De punten per som worden op de volgende manier berekend:
Ten eerste zijn je instellingen van invloed. Als het type sommen alleen
optellen is, dan is je sombonus 0. Bij aftrekken is je sombonus 1, voor alleen vermenigvuldigen 2 en voor de overige typen is je sombonus 3.
Door het instellen van de tijd per som bepaal je je tijdbonus: 10 - tijd per opgave.
Als je nu t seconden over een som doet en je antwoord zit in het lichtgroene gebied, dan is je score:
(10 - t) + sombonus + tijdbonus
Als je antwoord in het donkergroene gebied ligt, dan is je score:
(10 - t) + 2*sombonus + tijdbonus.
Handig om te weten is dat je tijdens het spel ook met de spatiebalk de volgende som kunt krijgen. Je hebt dan sneller je vingers bij de goede toetsen.
De verschillende rekenbewerkingen (optellen, aftrekken, vermenigvuldigen, delen, breuken en procenten) kunnen gekozen worden. Er zijn vijf mogelijkheden: Optellen, Optellen en Aftrekken, Vermenigvuldigen en Delen, Breuken en Procenten en alle bewerkingen door elkaar. Het idee achter de optie 'Breuken en Procenten' is dat leerlingen het verband tussen deze twee bewerkingen ontdekken door ze door elkaar aan te bieden. Bij Optellen, Vermenigvuldigen en Delen is het de bedoeling dat leerlingen ontdekken dat schatten makkelijker gaat door van links naar rechts te rekenen (bij 235 + 387 eerst de honderdtallen, dan de tientallen enzovoort) dan het cijferend van rechts naar links rekenen.
Naast de bewerkingen kan ook de snelheid van het spel ingesteld worden. Het idee hierachter is dat de snelheid een stimulans kan zijn om handige schat/rekenstrategieën te ontwikkelen en te gebruiken. Hoe hoger de snelheid, hoe minder tijd per opgave, maar hoe meer punten gehaald kunnen worden. Het is niet de bedoeling om het exacte antwoord te berekenen, maar om in een redelijke buurt van het antwoord te komen (ca. 5%).

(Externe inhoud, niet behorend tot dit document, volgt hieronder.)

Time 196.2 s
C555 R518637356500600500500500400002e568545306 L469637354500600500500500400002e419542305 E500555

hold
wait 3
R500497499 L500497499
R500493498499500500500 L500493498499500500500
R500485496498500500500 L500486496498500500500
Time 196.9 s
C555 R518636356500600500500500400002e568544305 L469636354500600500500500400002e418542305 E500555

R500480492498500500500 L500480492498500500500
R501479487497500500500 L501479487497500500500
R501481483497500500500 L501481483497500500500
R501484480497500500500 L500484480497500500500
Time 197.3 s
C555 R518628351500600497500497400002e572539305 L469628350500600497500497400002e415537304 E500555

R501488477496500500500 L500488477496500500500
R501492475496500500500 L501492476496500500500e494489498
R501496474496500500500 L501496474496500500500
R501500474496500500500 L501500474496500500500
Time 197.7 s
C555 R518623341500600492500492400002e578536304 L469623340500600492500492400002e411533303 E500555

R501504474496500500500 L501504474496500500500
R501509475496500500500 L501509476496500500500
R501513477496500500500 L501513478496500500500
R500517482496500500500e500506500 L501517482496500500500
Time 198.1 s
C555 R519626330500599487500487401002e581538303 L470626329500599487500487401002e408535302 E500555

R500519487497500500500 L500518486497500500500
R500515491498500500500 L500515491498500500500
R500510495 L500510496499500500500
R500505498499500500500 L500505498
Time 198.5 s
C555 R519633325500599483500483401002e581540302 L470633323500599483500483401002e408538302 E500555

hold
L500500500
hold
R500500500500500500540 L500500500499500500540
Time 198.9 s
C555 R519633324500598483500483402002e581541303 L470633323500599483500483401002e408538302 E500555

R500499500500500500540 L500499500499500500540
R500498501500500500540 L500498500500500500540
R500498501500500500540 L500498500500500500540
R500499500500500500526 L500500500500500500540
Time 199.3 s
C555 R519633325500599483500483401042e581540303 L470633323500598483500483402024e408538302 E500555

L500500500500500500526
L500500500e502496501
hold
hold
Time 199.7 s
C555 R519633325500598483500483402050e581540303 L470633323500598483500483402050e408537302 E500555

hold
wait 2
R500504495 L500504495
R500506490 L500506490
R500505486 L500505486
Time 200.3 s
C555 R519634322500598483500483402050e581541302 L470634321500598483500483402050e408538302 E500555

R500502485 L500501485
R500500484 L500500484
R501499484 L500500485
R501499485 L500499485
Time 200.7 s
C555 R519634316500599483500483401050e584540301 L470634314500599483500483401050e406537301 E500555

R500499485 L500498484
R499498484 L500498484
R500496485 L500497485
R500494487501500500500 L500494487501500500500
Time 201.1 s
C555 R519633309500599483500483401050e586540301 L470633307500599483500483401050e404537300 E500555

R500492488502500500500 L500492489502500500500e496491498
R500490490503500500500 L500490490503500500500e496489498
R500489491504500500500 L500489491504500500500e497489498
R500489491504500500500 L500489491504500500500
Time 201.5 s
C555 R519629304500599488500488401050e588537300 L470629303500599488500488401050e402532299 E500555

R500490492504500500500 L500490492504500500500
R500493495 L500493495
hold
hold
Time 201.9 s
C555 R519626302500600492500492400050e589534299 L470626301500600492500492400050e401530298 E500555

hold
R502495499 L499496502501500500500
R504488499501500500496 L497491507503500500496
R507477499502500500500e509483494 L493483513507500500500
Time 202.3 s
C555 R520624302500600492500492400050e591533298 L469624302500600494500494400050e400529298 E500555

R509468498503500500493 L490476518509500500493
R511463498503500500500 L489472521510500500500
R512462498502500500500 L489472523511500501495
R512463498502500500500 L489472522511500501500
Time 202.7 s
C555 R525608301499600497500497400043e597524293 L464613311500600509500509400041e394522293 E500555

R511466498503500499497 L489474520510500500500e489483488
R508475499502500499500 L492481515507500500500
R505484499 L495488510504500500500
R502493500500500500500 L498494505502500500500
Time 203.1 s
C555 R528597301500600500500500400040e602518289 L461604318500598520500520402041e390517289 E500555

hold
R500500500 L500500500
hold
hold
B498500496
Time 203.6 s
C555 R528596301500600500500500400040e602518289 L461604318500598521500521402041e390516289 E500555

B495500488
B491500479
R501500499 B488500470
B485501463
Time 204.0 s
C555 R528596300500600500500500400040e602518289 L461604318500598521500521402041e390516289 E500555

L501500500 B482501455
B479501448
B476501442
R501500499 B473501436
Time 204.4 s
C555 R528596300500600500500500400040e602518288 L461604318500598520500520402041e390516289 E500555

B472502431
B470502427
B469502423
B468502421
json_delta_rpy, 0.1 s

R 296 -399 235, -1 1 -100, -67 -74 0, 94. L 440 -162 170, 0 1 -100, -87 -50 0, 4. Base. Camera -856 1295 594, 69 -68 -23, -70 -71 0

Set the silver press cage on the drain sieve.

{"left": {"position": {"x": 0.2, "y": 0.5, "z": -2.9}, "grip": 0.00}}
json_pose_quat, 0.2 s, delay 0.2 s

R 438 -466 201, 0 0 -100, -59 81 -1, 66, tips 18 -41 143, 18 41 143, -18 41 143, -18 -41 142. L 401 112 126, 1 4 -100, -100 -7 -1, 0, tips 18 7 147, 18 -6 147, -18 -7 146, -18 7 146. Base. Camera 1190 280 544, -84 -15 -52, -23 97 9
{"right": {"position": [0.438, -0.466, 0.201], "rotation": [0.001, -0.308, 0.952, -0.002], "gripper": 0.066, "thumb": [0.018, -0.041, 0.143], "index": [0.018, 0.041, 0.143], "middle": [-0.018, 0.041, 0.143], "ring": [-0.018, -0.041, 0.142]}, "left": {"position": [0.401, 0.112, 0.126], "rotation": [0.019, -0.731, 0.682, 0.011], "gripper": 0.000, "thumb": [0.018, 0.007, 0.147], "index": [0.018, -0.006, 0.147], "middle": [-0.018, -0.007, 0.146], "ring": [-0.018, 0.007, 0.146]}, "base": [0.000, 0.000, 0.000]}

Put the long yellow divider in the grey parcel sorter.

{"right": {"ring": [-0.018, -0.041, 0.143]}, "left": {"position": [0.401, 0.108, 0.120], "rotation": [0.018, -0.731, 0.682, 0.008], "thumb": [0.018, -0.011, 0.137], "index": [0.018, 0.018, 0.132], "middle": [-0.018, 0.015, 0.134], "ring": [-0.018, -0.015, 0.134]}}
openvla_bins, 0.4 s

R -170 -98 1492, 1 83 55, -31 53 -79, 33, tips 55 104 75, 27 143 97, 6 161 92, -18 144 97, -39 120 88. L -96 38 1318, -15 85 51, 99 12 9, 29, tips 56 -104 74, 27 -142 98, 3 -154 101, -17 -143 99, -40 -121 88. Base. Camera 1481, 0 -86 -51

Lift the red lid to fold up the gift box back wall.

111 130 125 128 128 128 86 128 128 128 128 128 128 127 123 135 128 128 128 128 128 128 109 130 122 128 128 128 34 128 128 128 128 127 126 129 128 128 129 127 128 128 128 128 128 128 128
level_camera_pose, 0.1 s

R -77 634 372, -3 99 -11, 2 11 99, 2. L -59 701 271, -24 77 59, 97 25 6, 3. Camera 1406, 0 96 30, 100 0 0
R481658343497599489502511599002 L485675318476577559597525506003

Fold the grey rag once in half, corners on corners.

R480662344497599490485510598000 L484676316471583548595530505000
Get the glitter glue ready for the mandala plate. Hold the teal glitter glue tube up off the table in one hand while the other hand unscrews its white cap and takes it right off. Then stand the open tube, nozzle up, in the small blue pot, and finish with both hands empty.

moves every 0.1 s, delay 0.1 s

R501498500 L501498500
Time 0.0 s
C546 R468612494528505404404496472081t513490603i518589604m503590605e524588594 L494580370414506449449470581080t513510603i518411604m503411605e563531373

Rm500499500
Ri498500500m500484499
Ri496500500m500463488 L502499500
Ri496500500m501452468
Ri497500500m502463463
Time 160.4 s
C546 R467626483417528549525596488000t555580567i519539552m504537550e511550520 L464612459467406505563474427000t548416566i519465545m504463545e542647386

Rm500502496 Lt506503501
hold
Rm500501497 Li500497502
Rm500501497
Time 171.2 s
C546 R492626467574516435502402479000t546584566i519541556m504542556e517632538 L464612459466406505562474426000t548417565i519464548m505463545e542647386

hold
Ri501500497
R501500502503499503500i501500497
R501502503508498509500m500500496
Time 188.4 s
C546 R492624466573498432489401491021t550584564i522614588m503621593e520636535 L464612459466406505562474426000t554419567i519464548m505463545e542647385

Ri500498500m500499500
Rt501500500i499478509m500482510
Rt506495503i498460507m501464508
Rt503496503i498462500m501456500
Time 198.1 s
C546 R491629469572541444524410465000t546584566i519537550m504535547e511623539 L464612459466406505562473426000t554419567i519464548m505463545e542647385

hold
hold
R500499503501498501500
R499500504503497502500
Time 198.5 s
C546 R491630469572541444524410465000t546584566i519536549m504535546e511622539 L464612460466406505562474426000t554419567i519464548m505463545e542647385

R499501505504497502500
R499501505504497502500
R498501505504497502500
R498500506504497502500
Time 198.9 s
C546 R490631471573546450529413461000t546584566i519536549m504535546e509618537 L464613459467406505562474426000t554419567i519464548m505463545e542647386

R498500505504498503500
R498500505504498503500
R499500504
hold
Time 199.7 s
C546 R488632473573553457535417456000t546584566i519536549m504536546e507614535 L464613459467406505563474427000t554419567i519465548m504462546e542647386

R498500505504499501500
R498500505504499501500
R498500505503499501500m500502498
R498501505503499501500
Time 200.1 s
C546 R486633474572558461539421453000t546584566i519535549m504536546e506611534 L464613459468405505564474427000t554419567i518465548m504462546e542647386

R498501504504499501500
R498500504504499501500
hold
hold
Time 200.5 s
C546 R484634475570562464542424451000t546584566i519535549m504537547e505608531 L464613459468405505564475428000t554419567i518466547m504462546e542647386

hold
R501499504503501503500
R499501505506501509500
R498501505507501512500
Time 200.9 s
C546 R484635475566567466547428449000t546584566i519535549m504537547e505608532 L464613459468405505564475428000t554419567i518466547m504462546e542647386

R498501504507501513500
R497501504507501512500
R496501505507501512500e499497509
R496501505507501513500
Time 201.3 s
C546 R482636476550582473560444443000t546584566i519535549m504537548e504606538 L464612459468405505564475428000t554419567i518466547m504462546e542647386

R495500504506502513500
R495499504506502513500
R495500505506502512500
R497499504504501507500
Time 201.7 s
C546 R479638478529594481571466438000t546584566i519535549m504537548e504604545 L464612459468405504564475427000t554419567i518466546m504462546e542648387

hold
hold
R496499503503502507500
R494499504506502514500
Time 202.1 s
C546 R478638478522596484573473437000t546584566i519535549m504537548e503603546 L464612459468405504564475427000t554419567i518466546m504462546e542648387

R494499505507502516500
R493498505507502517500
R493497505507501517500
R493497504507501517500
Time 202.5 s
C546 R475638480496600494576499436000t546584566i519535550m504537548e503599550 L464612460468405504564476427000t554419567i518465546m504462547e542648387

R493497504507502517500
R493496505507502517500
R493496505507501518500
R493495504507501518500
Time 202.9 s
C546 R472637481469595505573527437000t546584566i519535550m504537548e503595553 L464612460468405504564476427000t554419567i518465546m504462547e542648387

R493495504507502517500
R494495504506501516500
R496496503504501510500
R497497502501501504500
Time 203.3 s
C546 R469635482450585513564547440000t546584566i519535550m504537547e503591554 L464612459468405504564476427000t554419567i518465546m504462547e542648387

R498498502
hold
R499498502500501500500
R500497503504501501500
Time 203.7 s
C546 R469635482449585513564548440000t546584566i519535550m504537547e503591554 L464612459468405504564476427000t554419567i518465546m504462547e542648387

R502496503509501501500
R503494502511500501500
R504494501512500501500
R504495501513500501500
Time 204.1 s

Als het antwoord buiten dat gebied zit, dan is er de mogelijkheid om het antwoord te verbeteren, de tijd loopt echter door.
Leerling: "Dat is gedeeld door 5, en 1/5 maal 600 is 120."
Docente: "Kan het ook anders?"
Leerling: "10% is ongeveer 60, en dan keer 2 is 120."
Kerndoel 2
B Rekenen, meten en schatten
Onderwerp Schattend rekenen, klas 1 Leerdoel 1 Handige hoofdrekenstrategieën ontwikkelen en gebruiken. Leerdoel 2 Orde van grootte van een uitkomst bepalen.
Onderwerp Procenten, klas 2 Leerdoel 1 Verhoudingsvraagstukken oplossen, zowel schattend als exact. Leerdoel 5 In eenvoudige gevallen breuk en percentage met elkaar in verband brengen.
Onderwerp Breuken, decimale getallen en de zakrekenmachine, klas 2 Leerdoel 1 In eenvoudige gevallen de samenhang zien tussen verhoudingen en breuken. Voorbeeld: 'een op de drie Nederlanders' interpreteren als '1/3 deel van het aantal Nederlanders'. Leerdoel 2 Breuk, decimaal getal, deling en 'deel van' met elkaar in verband brengen. Voorbeeld: waar zinvol 3/4 interpreteren als 3 : 4, of 4 van 3, of 3 x 1/4, of 0,75 keer.
Onderwerp Praktisch rekenen, klas 3 (B traject) Leerdoel 2 Rekenen met grote en kleine getallen. Leerdoel 7 Schattend rekenen zowel in kale sommen als in toepassingen.